Integrating large language models (LLMs) into closed-loop robotic task planning has become increasingly popular within embodied artificial intelligence. Previous efforts mainly focused on leveraging the strong reasoning abilities of LLMs to enhance task planning performance while often overlooking task planning efficiency and executability due to repetitive queries to LLMs. This paper addresses the synergy between LLMs and task planning systems, aiming to minimize redundancy while enhancing planning effectiveness. Specifically, building upon Prog-Prompt and the high-level concept of Tree-Planner, we propose Vote-Tree-Planner. This sampling strategy utilizes votes to guide plan traversal during the decision-making process. Our approach is motivated by a straightforward observation: assigning weights to agents during decision-making enables the evaluation of critical paths before execution. With this simple vote-tree construction, our method further improves the success rate and reduces the number of queries to LLMs. The experimental results highlight that our Vote-Tree-Planner demonstrates greater stability and shows a higher average success rate and goal condition recall on the unseen dataset compared with previous baseline methods.
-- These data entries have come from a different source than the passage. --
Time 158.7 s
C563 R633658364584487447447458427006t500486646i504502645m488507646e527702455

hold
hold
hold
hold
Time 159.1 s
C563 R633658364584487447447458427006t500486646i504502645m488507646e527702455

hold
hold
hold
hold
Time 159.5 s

These findings underscore the potential of the Vote-Tree-Planner to enhance planning accuracy, reliability, and efficiency in LLM-based planning systems.

Paper Structure

This paper contains 21 sections, 6 equations, 3 figures, 3 tables, 2 algorithms.

Figures (3)

  • Figure 1: Illustration of our proposed Vote-Tree-Planner pipeline. $N$ plans are generated by the framework of Prog-Prompt using the LLM, then the unique commands are extracted and reordered into $M$ plans by the LLM again. These plans are then merged into an execution tree as inspired by Tree-Planner hu2023treeplanner. The execution tree is then tested in the virtual home simulator puig2018virtualhomepuig2020watchandhelp. We integrate the main characteristics from both pipelines to form our proposed method. Left (the Prog-Prompt Block): prompts the LLM and generates $N$ plans, then unique commands are extracted to a set. Middle (left column of the Command Reordering and Tree Construction Block): prompts the LLM again using the unique command set and generates $M$ plans. Right (right column of the Command Reordering and Tree Construction Block): constructs the generated plans into a tree with votes, and then executes the plan according to the votes.
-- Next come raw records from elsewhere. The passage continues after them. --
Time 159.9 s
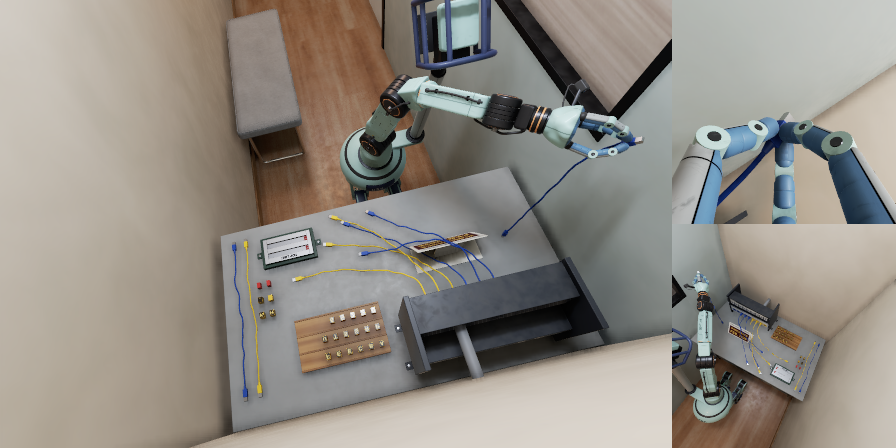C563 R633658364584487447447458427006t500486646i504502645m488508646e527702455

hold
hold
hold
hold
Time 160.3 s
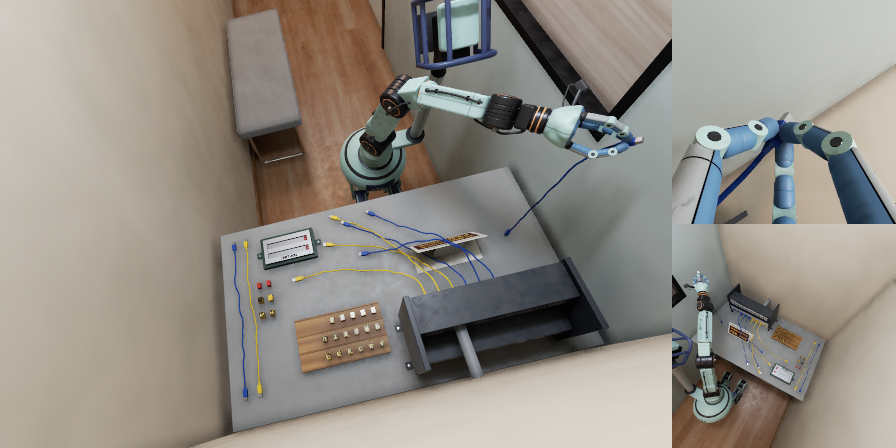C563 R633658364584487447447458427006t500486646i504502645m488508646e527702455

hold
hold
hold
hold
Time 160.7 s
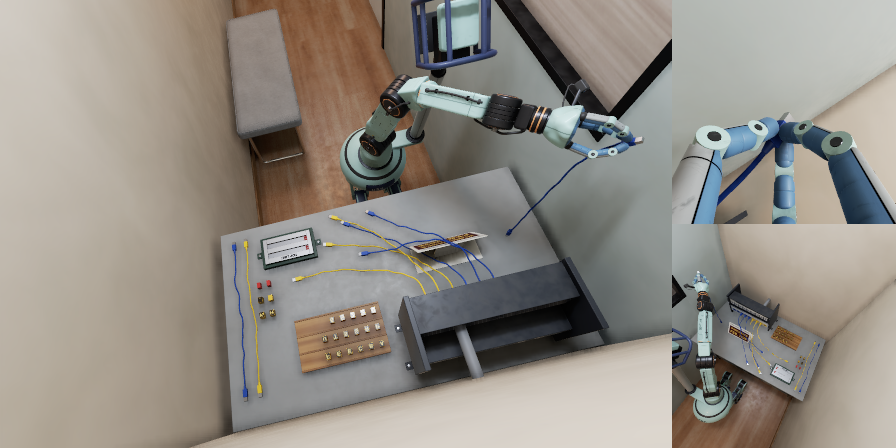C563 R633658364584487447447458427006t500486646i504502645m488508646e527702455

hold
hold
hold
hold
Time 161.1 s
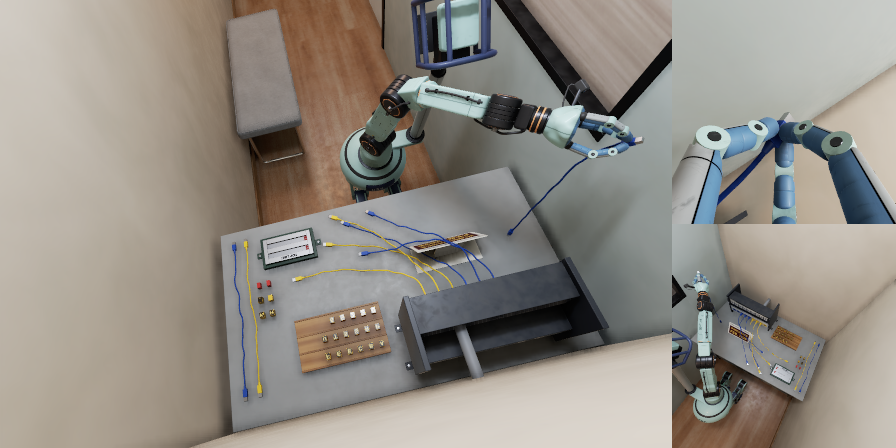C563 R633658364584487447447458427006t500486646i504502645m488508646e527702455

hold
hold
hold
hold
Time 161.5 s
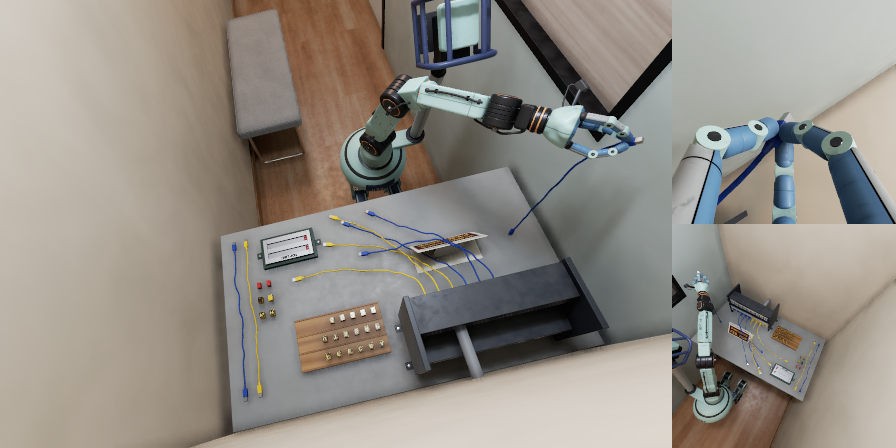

  • Figure 2: Illustration of voting mechanism. Error Correction (left): When a node is successfully executed. The next step is finding the child of that node with the highest vote and trying to execute the command of that node. If the execution fails, we execute the second-highest-voted child. If all the children fail, the mechanism should traverse another branch according to the number of votes and continue. Successful Execution (right): The execution process terminates when a node without any child nodes is executed successfully.
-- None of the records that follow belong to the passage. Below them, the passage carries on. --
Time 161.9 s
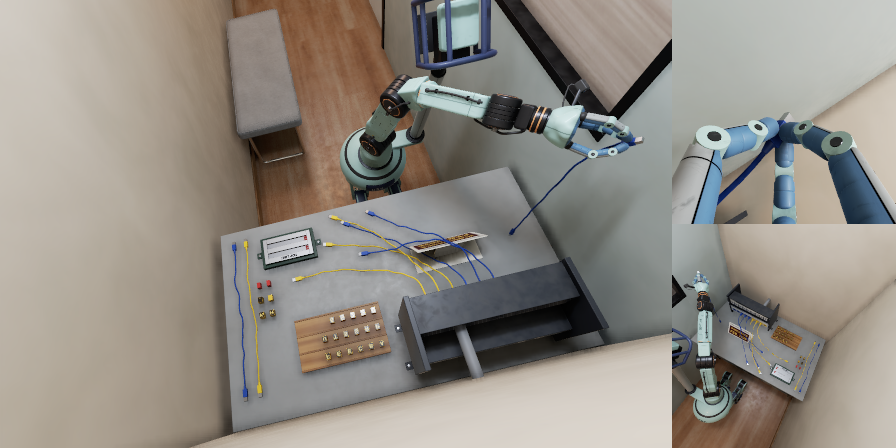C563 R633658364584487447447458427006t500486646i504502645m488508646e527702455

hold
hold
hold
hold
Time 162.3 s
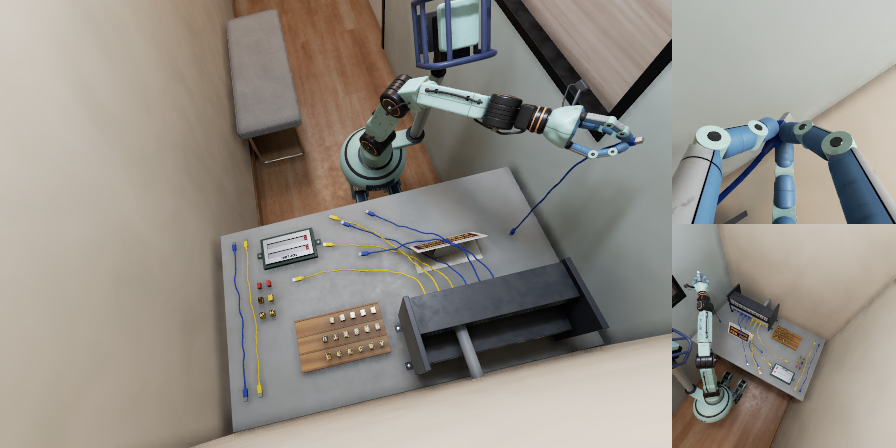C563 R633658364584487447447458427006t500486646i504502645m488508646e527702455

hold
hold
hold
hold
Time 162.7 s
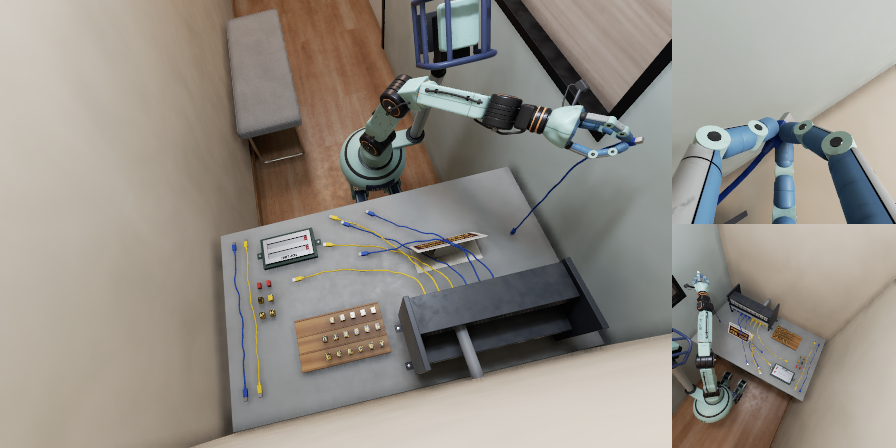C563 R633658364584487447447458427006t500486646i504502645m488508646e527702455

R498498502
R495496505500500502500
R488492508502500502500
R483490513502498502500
  • Figure 3: Qualitative analysis. The two planning examples, "Microwave Salmon" (left) and "Put Salmon In The Fridge" (right), show the comparison between two plans generated by Prog-Prompt singh2022progprompt (on the left of each side) and our method (on the right of each side). Commands in red represent what Prog-Prompt did wrong and redundantly, while our method did correctly and concisely. Commands in orange represent what Prog-Prompt did redundantly while our method did concisely. Commands in green represent necessary and correct commands for both Prog-Prompt and our method.